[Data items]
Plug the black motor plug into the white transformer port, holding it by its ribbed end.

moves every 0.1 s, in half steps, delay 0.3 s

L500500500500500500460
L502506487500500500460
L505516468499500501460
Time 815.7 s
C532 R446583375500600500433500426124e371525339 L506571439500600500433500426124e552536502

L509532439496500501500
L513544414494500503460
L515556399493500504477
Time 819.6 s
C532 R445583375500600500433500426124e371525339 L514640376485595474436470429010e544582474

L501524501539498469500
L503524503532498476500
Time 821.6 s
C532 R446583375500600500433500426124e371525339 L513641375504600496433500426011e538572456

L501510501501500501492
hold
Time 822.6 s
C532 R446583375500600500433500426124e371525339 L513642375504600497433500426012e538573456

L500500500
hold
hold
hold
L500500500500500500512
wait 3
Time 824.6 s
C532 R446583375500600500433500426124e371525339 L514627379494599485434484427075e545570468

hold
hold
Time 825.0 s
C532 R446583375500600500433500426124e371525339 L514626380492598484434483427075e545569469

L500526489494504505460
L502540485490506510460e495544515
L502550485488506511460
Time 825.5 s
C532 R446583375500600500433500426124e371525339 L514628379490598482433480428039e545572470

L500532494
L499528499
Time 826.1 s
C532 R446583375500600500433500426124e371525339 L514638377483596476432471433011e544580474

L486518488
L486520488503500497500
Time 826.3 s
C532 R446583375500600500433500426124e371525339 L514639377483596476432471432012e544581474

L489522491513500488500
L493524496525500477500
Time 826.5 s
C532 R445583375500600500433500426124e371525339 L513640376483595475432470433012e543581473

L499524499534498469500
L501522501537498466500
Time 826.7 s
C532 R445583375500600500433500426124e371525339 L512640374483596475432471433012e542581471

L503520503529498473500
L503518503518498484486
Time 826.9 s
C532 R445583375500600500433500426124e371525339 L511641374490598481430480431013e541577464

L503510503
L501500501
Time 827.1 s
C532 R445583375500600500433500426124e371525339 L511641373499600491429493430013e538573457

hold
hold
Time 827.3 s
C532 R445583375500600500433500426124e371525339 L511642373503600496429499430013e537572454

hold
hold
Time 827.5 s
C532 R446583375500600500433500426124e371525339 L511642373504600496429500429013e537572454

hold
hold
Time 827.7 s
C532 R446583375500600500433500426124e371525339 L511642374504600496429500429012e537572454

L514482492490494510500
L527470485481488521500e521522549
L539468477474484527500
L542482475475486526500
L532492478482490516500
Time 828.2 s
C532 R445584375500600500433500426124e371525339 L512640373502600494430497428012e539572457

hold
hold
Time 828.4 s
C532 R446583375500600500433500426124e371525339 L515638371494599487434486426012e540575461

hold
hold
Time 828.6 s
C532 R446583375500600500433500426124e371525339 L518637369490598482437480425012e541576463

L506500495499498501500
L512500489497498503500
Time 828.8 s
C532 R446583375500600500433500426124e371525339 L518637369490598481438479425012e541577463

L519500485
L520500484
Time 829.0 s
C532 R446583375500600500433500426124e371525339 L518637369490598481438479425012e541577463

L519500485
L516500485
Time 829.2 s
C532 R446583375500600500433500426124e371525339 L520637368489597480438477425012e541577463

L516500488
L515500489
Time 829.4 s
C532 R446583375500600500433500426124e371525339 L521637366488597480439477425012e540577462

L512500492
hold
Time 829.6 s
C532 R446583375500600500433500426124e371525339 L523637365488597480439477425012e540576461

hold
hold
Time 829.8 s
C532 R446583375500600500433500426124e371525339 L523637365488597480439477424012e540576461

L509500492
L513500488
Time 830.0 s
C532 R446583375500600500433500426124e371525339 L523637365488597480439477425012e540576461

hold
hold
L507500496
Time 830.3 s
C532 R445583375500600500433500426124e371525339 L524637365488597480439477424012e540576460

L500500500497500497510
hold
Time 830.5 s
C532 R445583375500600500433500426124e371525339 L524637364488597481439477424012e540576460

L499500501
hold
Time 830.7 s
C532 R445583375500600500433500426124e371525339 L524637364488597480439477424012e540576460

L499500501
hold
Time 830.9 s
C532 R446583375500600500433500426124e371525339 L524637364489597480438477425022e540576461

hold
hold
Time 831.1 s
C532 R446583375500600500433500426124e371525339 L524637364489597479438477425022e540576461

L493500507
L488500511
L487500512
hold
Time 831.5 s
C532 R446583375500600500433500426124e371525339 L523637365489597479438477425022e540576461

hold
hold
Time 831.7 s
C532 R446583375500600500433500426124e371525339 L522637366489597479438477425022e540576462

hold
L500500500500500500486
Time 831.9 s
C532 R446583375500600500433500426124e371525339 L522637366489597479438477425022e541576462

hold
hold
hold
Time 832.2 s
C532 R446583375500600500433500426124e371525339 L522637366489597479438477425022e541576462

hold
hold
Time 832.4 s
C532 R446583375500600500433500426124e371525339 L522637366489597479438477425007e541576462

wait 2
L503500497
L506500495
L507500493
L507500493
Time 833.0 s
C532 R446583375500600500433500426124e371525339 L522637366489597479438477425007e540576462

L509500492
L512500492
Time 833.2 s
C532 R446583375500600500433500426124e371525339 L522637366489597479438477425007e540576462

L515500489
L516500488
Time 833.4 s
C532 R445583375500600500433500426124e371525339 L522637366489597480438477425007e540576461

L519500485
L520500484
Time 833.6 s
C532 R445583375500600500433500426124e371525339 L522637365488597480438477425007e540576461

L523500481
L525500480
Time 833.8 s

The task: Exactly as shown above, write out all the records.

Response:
Plug the black motor plug into the white transformer port, holding it by its ribbed end.

moves every 0.1 s, in half steps, delay 0.3 s

L500500500500500500460
L502506487500500500460
L505516468499500501460
Time 815.7 s
C532 R446583375500600500433500426124e371525339 L506571439500600500433500426124e552536502

L509532439496500501500
L513544414494500503460
L515556399493500504477
Time 819.6 s
C532 R445583375500600500433500426124e371525339 L514640376485595474436470429010e544582474

L501524501539498469500
L503524503532498476500
Time 821.6 s
C532 R446583375500600500433500426124e371525339 L513641375504600496433500426011e538572456

L501510501501500501492
hold
Time 822.6 s
C532 R446583375500600500433500426124e371525339 L513642375504600497433500426012e538573456

L500500500
hold
hold
hold
L500500500500500500512
wait 3
Time 824.6 s
C532 R446583375500600500433500426124e371525339 L514627379494599485434484427075e545570468

hold
hold
Time 825.0 s
C532 R446583375500600500433500426124e371525339 L514626380492598484434483427075e545569469

L500526489494504505460
L502540485490506510460e495544515
L502550485488506511460
Time 825.5 s
C532 R446583375500600500433500426124e371525339 L514628379490598482433480428039e545572470

L500532494
L499528499
Time 826.1 s
C532 R446583375500600500433500426124e371525339 L514638377483596476432471433011e544580474

L486518488
L486520488503500497500
Time 826.3 s
C532 R446583375500600500433500426124e371525339 L514639377483596476432471432012e544581474

L489522491513500488500
L493524496525500477500
Time 826.5 s
C532 R445583375500600500433500426124e371525339 L513640376483595475432470433012e543581473

L499524499534498469500
L501522501537498466500
Time 826.7 s
C532 R445583375500600500433500426124e371525339 L512640374483596475432471433012e542581471

L503520503529498473500
L503518503518498484486
Time 826.9 s
C532 R445583375500600500433500426124e371525339 L511641374490598481430480431013e541577464

L503510503
L501500501
Time 827.1 s
C532 R445583375500600500433500426124e371525339 L511641373499600491429493430013e538573457

hold
hold
Time 827.3 s
C532 R445583375500600500433500426124e371525339 L511642373503600496429499430013e537572454

hold
hold
Time 827.5 s
C532 R446583375500600500433500426124e371525339 L511642373504600496429500429013e537572454

hold
hold
Time 827.7 s
C532 R446583375500600500433500426124e371525339 L511642374504600496429500429012e537572454

L514482492490494510500
L527470485481488521500e521522549
L539468477474484527500
L542482475475486526500
L532492478482490516500
Time 828.2 s
C532 R445584375500600500433500426124e371525339 L512640373502600494430497428012e539572457

hold
hold
Time 828.4 s
C532 R446583375500600500433500426124e371525339 L515638371494599487434486426012e540575461

hold
hold
Time 828.6 s
C532 R446583375500600500433500426124e371525339 L518637369490598482437480425012e541576463

L506500495499498501500
L512500489497498503500
Time 828.8 s
C532 R446583375500600500433500426124e371525339 L518637369490598481438479425012e541577463

L519500485
L520500484
Time 829.0 s
C532 R446583375500600500433500426124e371525339 L518637369490598481438479425012e541577463

L519500485
L516500485
Time 829.2 s
C532 R446583375500600500433500426124e371525339 L520637368489597480438477425012e541577463

L516500488
L515500489
Time 829.4 s
C532 R446583375500600500433500426124e371525339 L521637366488597480439477425012e540577462

L512500492
hold
Time 829.6 s
C532 R446583375500600500433500426124e371525339 L523637365488597480439477425012e540576461

hold
hold
Time 829.8 s
C532 R446583375500600500433500426124e371525339 L523637365488597480439477424012e540576461

L509500492
L513500488
Time 830.0 s
C532 R446583375500600500433500426124e371525339 L523637365488597480439477425012e540576461

hold
hold
L507500496
Time 830.3 s
C532 R445583375500600500433500426124e371525339 L524637365488597480439477424012e540576460

L500500500497500497510
hold
Time 830.5 s
C532 R445583375500600500433500426124e371525339 L524637364488597481439477424012e540576460

L499500501
hold
Time 830.7 s
C532 R445583375500600500433500426124e371525339 L524637364488597480439477424012e540576460

L499500501
hold
Time 830.9 s
C532 R446583375500600500433500426124e371525339 L524637364489597480438477425022e540576461

hold
hold
Time 831.1 s
C532 R446583375500600500433500426124e371525339 L524637364489597479438477425022e540576461

L493500507
L488500511
L487500512
hold
Time 831.5 s
C532 R446583375500600500433500426124e371525339 L523637365489597479438477425022e540576461

hold
hold
Time 831.7 s
C532 R446583375500600500433500426124e371525339 L522637366489597479438477425022e540576462

hold
L500500500500500500486
Time 831.9 s
C532 R446583375500600500433500426124e371525339 L522637366489597479438477425022e541576462

hold
hold
hold
Time 832.2 s
C532 R446583375500600500433500426124e371525339 L522637366489597479438477425022e541576462

hold
hold
Time 832.4 s
C532 R446583375500600500433500426124e371525339 L522637366489597479438477425007e541576462

wait 2
L503500497
L506500495
L507500493
L507500493
Time 833.0 s
C532 R446583375500600500433500426124e371525339 L522637366489597479438477425007e540576462

L509500492
L512500492
Time 833.2 s
C532 R446583375500600500433500426124e371525339 L522637366489597479438477425007e540576462

L515500489
L516500488
Time 833.4 s
C532 R445583375500600500433500426124e371525339 L522637366489597480438477425007e540576461

L519500485
L520500484
Time 833.6 s
C532 R445583375500600500433500426124e371525339 L522637365488597480438477425007e540576461

L523500481
L525500480
Time 833.8 s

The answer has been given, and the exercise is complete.